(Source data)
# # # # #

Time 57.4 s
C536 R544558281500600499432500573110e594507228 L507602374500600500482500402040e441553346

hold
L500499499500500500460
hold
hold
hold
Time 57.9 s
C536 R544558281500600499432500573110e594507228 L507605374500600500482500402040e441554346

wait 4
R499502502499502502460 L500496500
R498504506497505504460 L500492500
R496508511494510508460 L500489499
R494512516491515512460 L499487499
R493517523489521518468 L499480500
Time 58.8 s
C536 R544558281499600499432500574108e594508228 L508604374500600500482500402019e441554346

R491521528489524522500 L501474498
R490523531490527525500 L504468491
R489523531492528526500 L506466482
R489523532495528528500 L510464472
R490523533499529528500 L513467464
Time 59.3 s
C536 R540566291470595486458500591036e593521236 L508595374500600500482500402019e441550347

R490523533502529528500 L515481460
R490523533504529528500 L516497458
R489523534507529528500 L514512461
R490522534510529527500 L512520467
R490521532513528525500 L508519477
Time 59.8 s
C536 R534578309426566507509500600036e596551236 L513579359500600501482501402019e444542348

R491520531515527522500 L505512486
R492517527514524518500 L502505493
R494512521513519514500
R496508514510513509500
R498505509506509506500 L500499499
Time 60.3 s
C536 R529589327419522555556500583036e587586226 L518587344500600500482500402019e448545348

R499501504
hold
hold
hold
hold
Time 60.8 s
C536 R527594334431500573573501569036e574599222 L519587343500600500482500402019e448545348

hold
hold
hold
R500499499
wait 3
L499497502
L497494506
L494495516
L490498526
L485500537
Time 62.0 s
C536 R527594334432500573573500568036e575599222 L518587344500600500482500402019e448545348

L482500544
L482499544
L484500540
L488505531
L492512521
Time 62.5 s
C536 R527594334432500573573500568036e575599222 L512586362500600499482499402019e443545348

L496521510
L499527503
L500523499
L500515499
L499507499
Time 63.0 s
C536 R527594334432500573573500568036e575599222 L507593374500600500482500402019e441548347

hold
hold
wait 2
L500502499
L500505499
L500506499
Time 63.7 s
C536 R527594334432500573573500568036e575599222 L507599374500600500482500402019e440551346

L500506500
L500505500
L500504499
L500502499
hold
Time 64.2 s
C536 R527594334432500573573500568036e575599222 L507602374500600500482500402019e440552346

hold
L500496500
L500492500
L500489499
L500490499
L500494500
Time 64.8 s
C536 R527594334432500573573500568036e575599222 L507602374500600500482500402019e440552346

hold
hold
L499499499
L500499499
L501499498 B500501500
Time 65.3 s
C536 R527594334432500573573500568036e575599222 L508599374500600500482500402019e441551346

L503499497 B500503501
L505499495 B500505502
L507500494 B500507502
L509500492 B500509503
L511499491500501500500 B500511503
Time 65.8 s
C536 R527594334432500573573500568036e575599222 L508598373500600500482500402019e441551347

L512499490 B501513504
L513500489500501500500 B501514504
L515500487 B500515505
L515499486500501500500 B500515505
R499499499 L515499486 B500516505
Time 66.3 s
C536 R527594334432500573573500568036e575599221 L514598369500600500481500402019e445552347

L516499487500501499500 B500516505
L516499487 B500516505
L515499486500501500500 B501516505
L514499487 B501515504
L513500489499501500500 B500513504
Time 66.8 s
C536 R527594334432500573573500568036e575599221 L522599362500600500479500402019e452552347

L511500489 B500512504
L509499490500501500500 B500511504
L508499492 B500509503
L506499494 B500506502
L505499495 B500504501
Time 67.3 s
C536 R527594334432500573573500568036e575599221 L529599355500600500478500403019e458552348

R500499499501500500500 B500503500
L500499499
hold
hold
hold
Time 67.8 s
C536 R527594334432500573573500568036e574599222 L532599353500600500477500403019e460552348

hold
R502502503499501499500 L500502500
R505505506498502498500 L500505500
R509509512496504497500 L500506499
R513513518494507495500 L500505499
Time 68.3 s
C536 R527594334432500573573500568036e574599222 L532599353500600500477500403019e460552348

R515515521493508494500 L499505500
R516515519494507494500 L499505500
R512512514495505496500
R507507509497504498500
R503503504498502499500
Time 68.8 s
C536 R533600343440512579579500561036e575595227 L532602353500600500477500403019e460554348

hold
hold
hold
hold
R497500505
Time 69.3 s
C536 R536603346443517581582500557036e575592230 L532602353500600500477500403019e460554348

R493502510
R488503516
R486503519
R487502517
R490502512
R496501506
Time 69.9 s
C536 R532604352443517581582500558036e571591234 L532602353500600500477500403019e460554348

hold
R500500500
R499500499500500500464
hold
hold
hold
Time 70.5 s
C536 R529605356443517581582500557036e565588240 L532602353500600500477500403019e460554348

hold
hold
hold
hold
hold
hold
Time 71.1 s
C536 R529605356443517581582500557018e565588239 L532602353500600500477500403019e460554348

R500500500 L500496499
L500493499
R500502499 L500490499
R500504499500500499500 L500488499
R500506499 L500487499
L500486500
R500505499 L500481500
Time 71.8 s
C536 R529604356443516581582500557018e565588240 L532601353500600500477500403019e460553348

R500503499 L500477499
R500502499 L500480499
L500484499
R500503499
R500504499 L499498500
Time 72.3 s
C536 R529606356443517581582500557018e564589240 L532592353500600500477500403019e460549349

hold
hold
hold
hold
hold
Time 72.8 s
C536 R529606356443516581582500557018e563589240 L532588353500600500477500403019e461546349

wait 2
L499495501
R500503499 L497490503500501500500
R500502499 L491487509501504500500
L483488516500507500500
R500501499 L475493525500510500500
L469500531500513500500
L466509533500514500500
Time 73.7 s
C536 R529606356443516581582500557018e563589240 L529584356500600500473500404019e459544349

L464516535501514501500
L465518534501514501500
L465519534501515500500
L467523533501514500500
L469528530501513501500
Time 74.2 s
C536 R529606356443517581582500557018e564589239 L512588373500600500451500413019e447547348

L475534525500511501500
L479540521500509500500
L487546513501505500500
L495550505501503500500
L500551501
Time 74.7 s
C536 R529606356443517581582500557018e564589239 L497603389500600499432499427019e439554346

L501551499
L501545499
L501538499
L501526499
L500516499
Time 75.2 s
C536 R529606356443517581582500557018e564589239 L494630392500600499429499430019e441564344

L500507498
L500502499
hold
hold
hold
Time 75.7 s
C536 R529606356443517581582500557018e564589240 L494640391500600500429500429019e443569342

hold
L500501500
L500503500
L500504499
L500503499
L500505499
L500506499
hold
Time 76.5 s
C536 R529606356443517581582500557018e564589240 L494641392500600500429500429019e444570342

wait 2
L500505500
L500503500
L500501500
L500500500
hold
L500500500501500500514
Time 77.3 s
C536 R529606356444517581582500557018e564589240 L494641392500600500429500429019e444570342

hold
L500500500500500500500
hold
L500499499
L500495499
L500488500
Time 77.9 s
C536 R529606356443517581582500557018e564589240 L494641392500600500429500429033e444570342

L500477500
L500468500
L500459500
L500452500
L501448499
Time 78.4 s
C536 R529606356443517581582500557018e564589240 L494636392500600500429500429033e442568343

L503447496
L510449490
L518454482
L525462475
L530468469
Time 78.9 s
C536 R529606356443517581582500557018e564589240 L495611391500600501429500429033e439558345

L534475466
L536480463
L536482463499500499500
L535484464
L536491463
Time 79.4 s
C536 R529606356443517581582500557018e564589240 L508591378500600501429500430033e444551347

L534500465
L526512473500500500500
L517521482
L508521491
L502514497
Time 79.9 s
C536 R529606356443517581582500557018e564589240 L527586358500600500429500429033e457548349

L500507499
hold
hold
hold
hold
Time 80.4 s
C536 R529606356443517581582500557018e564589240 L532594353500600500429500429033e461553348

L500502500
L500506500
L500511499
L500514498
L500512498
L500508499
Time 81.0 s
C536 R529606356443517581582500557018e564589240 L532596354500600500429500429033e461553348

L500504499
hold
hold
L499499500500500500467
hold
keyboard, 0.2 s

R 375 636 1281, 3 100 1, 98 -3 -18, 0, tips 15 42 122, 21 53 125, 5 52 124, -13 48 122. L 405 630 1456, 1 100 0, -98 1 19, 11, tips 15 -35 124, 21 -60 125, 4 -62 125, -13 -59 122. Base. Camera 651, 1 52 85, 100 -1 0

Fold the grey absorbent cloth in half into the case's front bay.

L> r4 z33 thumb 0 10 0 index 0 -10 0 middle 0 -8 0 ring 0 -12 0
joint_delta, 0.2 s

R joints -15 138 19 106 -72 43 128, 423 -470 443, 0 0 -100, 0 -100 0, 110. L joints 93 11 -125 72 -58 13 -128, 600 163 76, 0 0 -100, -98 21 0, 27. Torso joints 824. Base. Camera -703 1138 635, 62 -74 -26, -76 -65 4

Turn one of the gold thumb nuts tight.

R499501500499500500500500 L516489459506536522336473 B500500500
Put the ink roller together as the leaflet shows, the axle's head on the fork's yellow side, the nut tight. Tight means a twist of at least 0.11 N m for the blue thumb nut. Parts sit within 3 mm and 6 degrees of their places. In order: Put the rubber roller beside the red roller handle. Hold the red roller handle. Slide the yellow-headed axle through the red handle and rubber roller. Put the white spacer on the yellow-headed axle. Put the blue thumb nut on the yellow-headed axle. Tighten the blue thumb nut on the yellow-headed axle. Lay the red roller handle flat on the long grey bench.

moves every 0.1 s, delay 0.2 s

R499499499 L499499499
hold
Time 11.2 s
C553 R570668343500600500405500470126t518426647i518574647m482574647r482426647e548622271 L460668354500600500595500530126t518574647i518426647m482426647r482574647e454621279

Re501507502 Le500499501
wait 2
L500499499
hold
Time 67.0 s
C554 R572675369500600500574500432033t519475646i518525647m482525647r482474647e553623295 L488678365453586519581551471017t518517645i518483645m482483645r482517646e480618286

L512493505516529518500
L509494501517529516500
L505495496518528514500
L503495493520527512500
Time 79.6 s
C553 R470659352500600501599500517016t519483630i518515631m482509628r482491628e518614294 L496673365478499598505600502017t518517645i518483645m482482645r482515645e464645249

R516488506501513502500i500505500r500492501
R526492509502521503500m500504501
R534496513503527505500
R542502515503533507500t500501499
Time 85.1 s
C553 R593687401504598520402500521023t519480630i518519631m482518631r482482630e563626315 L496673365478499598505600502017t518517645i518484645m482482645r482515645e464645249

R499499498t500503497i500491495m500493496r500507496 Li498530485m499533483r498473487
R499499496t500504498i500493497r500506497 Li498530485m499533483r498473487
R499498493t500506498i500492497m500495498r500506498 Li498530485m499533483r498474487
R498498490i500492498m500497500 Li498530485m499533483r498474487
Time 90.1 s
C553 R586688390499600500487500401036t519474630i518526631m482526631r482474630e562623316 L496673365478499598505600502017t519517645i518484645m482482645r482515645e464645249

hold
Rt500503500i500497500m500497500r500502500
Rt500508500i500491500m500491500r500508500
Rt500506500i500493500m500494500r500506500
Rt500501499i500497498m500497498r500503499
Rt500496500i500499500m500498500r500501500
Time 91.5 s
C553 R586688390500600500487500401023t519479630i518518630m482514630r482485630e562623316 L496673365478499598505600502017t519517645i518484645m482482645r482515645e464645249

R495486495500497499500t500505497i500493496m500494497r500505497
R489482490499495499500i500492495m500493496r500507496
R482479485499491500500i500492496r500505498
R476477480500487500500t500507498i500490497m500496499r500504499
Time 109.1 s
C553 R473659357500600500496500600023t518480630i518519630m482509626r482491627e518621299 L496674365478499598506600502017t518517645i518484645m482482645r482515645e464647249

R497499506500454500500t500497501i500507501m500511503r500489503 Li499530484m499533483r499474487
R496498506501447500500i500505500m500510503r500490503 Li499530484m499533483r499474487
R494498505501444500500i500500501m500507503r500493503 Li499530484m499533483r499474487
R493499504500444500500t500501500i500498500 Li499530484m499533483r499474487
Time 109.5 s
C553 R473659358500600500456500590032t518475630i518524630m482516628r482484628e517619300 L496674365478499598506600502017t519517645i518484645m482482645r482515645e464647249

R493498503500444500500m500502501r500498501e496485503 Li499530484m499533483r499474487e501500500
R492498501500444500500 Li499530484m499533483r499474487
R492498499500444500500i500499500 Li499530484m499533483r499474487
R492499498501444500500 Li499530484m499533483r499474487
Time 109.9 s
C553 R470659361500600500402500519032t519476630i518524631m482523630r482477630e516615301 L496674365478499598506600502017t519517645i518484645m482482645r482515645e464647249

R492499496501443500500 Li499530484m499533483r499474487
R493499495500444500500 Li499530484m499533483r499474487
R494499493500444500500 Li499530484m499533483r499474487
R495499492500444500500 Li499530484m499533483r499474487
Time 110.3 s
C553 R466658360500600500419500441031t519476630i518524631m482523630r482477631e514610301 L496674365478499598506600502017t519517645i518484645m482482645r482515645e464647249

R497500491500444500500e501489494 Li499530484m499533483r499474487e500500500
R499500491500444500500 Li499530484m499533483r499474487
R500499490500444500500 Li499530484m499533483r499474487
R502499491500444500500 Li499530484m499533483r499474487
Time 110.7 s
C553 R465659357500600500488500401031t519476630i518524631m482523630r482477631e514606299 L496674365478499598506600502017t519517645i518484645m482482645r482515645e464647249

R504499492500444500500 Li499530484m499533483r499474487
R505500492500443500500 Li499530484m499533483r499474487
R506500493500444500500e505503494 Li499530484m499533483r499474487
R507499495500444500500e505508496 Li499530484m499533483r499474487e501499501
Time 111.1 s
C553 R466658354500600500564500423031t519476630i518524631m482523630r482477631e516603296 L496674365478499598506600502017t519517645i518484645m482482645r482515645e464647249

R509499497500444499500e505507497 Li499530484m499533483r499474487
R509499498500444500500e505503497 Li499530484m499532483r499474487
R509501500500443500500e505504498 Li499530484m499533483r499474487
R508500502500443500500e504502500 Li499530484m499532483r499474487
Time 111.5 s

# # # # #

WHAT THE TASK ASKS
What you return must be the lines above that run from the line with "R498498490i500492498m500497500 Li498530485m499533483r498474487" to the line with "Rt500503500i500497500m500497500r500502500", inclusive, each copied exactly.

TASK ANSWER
R498498490i500492498m500497500 Li498530485m499533483r498474487
Time 90.1 s
C553 R586688390499600500487500401036t519474630i518526631m482526631r482474630e562623316 L496673365478499598505600502017t519517645i518484645m482482645r482515645e464645249

hold
Rt500503500i500497500m500497500r500502500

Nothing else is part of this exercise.